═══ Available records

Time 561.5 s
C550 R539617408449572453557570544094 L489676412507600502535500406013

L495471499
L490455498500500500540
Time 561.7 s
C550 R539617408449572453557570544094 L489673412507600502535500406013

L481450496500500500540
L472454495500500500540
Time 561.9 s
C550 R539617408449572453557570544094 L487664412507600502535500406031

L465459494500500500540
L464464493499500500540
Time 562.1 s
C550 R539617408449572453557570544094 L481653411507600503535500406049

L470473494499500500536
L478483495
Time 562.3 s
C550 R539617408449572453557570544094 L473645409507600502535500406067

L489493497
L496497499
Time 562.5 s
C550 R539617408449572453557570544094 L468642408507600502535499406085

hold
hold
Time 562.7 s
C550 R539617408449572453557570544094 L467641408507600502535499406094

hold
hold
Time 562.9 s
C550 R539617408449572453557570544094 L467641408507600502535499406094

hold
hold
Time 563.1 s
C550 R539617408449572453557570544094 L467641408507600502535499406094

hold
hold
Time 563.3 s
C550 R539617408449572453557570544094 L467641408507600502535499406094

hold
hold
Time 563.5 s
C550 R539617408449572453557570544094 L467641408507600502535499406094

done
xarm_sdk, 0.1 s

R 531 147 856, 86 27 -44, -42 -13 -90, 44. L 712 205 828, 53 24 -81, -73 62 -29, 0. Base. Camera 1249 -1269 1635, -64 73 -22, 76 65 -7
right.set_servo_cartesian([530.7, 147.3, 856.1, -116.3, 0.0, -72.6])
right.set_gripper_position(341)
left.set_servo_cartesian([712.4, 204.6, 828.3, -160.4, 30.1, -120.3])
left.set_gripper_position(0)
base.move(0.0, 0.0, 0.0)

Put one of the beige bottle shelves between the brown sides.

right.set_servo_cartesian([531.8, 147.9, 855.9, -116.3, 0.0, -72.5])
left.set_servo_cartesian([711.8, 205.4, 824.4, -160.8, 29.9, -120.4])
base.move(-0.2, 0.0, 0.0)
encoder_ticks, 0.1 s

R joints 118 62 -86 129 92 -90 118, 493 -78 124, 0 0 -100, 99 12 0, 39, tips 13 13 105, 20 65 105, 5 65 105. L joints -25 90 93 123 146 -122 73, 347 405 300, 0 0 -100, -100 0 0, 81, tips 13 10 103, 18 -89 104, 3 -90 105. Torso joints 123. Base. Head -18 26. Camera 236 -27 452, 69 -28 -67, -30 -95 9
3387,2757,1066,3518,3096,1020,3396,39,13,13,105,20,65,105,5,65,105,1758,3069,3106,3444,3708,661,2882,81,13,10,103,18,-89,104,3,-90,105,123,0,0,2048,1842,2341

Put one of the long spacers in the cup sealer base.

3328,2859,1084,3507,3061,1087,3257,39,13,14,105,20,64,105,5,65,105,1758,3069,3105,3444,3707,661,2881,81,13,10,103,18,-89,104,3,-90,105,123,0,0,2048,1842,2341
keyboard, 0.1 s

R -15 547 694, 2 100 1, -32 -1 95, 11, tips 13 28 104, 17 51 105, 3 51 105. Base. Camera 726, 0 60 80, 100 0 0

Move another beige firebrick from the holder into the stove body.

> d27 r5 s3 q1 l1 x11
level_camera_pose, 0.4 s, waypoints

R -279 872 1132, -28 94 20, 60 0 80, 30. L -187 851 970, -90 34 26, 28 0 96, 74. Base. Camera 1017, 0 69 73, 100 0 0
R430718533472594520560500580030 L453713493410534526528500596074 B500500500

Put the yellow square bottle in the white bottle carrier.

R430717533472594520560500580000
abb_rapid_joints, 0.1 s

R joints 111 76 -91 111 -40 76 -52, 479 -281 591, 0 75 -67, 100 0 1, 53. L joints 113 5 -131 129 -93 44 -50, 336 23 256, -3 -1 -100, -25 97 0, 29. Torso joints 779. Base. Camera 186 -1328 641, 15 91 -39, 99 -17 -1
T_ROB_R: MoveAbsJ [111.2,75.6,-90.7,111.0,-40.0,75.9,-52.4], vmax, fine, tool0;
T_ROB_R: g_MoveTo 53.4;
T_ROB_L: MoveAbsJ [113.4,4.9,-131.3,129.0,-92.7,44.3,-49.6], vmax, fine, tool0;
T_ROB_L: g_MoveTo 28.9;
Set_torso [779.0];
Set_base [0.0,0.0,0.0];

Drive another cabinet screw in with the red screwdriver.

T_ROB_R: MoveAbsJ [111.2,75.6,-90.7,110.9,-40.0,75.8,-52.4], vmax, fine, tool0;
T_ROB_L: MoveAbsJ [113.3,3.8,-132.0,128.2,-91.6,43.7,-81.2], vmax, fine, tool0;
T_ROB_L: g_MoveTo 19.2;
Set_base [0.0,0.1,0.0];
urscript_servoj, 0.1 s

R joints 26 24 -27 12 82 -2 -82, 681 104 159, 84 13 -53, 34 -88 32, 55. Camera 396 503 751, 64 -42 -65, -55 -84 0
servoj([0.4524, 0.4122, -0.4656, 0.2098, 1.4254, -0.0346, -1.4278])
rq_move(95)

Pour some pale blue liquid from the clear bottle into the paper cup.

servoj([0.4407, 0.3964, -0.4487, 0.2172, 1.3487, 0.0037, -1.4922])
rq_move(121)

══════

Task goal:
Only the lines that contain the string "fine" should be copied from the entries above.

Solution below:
T_ROB_R: MoveAbsJ [111.2,75.6,-90.7,111.0,-40.0,75.9,-52.4], vmax, fine, tool0;
T_ROB_L: MoveAbsJ [113.4,4.9,-131.3,129.0,-92.7,44.3,-49.6], vmax, fine, tool0;
T_ROB_R: MoveAbsJ [111.2,75.6,-90.7,110.9,-40.0,75.8,-52.4], vmax, fine, tool0;
T_ROB_L: MoveAbsJ [113.3,3.8,-132.0,128.2,-91.6,43.7,-81.2], vmax, fine, tool0;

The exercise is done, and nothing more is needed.